Анализируя творчество Э. Т. А. Гофмана, А. А. Аникст отмечает следующее. Из всех драматических жанров трагедия, по мнению Гофмана, особенно близка опере, недаром старинные трагедии декламировались на музыкальный лад. Трагическая опера и трагедия в драматическом театре родственны не только по внешним признакам. В большинстве старинных трагических опер всегда глубоко поражают и увлекают слушателей истинно героический характер действия и внутренняя мощь в положениях действующих лиц. Таинственная, мрачная сила, царящая над людьми и богами, открывается здесь перед глазами зрителя, и он слышит «выраженные могущественными вещими звуками приговоры судьбы, стоящей выше самих богов». Гофман указывает на глубокое родство церковной музыки с трагической оперой[110]. Следует заметить, что большинство опер заканчиваются гибелью героев.

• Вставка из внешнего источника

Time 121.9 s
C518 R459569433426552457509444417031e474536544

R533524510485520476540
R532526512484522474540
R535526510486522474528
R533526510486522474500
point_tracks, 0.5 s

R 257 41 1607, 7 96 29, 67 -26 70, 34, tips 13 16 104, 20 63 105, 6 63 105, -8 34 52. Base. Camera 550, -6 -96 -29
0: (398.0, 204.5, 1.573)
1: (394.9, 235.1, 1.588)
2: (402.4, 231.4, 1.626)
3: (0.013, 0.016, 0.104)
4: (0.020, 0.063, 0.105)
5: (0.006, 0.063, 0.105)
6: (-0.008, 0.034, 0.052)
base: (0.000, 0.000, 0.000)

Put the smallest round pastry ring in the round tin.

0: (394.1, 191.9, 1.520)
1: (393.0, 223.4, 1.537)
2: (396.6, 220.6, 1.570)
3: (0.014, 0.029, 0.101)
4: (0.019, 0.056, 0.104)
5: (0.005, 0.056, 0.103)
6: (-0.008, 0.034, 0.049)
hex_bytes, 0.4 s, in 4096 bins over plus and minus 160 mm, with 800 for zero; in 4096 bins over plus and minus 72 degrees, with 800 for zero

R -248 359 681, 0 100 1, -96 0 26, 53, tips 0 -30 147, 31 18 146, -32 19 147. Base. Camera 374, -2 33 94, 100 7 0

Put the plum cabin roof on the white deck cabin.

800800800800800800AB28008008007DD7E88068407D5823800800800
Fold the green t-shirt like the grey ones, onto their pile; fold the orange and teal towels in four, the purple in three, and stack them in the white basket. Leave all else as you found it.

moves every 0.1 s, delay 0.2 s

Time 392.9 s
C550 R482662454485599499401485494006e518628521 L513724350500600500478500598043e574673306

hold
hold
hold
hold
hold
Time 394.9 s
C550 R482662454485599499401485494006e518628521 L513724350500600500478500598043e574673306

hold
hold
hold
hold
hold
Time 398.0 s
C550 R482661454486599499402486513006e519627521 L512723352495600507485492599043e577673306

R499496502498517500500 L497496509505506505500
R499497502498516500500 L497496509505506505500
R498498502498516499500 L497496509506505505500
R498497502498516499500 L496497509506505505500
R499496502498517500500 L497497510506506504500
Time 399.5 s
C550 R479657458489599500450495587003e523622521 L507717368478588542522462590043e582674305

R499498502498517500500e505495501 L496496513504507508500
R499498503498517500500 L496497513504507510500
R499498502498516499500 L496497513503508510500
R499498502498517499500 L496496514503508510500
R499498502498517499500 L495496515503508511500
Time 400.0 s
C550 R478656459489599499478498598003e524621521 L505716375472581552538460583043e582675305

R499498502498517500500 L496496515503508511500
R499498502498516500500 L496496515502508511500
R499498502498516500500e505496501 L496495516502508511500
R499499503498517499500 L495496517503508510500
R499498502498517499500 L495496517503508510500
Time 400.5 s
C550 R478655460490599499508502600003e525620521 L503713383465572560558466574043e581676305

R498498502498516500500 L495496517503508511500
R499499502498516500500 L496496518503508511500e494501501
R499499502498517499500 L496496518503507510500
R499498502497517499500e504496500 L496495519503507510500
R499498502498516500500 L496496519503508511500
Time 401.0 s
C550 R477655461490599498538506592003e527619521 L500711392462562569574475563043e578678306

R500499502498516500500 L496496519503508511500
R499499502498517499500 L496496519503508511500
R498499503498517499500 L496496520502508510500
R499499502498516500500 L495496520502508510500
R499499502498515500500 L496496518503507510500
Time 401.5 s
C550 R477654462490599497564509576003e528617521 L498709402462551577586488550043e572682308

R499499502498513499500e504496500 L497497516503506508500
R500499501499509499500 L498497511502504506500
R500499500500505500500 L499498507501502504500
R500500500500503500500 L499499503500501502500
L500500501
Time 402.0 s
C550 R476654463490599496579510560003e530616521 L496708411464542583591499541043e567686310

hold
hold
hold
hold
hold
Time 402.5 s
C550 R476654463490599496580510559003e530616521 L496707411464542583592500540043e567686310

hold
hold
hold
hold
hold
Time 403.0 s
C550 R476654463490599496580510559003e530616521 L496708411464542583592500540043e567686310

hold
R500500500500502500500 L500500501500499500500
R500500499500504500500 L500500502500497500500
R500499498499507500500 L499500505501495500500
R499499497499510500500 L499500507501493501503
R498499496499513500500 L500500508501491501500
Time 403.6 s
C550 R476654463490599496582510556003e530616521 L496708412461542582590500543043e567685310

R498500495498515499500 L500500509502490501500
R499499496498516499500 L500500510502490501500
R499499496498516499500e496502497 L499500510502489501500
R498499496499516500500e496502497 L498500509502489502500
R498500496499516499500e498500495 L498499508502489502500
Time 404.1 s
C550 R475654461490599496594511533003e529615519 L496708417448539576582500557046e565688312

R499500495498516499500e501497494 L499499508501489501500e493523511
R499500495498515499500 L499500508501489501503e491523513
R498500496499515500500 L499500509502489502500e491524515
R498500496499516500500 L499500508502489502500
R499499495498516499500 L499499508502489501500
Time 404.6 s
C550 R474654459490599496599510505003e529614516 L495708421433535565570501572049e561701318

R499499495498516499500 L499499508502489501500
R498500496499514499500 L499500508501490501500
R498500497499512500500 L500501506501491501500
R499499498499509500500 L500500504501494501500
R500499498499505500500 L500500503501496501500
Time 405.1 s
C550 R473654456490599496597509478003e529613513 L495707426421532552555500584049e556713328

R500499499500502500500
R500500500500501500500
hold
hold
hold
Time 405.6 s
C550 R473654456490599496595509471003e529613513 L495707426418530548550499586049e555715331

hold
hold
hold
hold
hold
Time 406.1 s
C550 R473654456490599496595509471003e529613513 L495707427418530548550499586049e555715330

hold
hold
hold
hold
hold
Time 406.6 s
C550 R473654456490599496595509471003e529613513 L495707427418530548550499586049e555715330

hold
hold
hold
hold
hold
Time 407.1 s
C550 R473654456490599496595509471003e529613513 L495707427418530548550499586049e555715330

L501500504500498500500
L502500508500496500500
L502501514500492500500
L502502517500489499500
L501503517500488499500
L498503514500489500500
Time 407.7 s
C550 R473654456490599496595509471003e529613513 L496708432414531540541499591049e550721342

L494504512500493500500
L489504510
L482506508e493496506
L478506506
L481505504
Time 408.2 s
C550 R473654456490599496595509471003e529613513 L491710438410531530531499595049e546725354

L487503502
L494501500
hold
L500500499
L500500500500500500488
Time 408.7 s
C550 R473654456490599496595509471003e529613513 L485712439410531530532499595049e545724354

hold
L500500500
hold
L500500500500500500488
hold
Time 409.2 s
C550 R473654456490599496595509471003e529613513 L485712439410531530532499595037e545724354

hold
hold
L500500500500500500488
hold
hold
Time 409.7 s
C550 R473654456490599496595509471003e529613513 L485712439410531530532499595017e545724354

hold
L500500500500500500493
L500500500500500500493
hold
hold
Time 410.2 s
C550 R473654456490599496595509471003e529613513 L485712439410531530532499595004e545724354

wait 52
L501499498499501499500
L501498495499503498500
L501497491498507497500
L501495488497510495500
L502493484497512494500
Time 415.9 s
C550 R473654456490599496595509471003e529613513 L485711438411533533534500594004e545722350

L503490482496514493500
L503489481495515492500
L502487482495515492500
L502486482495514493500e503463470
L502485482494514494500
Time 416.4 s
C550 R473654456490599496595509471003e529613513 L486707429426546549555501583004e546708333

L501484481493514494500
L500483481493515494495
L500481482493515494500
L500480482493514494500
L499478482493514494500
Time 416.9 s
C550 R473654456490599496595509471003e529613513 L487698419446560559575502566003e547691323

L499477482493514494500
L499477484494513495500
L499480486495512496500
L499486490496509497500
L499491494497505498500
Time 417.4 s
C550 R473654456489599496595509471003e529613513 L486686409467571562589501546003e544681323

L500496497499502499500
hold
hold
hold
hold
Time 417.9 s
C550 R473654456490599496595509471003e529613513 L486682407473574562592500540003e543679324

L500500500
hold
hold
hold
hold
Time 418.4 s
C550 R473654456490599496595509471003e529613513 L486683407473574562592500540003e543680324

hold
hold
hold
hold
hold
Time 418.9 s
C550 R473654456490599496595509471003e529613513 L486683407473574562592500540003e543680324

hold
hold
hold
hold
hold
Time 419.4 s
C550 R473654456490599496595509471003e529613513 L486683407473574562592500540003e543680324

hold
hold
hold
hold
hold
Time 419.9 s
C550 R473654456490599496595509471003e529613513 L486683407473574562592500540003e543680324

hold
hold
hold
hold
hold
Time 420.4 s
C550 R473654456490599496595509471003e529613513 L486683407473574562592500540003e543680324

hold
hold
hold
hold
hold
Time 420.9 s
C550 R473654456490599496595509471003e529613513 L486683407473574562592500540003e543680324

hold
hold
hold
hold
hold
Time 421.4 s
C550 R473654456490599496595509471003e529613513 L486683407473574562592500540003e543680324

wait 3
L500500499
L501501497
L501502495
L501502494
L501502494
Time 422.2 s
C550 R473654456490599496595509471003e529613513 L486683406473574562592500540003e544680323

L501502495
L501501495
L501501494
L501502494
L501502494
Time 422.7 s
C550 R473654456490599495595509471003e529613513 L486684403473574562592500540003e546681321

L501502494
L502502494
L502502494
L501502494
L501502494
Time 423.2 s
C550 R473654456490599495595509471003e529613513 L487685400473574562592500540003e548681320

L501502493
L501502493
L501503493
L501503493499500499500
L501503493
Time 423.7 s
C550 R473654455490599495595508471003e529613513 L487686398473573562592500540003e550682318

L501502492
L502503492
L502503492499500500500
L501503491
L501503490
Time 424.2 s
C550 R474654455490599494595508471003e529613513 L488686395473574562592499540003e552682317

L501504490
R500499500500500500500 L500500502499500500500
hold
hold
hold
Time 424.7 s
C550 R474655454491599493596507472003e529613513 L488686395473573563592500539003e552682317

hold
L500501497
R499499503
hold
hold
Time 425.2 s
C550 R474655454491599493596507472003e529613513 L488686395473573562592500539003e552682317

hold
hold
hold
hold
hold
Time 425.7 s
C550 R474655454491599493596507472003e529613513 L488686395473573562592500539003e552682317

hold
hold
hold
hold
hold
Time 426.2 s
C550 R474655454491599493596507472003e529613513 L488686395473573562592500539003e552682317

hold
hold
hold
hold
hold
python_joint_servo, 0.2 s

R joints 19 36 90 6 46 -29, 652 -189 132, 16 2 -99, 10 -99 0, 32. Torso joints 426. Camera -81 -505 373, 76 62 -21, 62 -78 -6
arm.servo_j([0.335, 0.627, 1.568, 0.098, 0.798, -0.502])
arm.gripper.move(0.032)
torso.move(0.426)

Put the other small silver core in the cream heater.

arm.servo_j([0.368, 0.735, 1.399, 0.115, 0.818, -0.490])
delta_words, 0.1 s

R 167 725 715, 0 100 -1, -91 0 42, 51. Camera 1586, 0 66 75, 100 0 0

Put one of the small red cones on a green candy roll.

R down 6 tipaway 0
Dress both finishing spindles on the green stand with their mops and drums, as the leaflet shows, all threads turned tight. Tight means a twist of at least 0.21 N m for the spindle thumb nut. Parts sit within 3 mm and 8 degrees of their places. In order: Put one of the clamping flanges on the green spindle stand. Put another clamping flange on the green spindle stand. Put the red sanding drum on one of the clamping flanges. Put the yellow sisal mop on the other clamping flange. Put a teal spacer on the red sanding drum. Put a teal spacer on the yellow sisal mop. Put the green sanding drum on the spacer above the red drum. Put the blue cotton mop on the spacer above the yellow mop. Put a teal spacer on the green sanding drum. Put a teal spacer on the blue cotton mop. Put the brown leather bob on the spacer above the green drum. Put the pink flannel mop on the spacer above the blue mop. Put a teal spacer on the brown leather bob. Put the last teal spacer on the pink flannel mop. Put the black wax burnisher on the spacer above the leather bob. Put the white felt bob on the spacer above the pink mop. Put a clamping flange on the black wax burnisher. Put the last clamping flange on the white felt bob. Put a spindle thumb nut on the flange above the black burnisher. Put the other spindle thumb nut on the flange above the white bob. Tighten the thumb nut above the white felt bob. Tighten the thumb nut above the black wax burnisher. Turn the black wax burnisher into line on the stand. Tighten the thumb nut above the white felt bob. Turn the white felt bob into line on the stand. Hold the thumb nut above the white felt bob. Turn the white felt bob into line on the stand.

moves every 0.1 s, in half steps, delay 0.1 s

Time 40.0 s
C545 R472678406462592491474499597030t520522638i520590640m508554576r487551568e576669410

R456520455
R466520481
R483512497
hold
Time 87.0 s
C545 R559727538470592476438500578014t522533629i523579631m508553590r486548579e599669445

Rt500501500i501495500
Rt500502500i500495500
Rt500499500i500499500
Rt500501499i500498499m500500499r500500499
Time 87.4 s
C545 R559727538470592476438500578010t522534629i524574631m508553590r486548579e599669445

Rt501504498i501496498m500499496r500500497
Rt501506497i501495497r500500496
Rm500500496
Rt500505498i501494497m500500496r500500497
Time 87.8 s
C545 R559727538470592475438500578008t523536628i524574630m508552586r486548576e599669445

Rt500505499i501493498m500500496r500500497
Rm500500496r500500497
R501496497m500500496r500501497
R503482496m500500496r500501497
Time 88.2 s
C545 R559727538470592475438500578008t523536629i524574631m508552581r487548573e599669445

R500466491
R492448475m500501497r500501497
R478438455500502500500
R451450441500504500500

Русская художественная литература перенасыщена страданиями и трагизмом, отечественные писатели именно такой ощущали жизнь и так выражали ее в своих произведениях: жизнь в России была трагической. Особенно обречены были герои Ф. М. Достоевского, неистовые страдания являются главными стержнями их судьбы, а их характеры как бы предопределяют это; страдания являются и главными двигателями сюжетов. Они страдают и тогда, когда, казалось бы, можно избежать мучений, но герои к этому оказываются неспособны. Достоевский с угрюмой тревогой всматривается в окружающую действительность и видит в ней только разрушение, унижение и страдание, непрочность и обреченность самой жизни. В этой ужасающей среде вполне закономерна фигура князя Мышкина, ипостаси архетипа мессии, который своей кротостью и незлобивостью совершенно безуспешно пытается спасти мир[111].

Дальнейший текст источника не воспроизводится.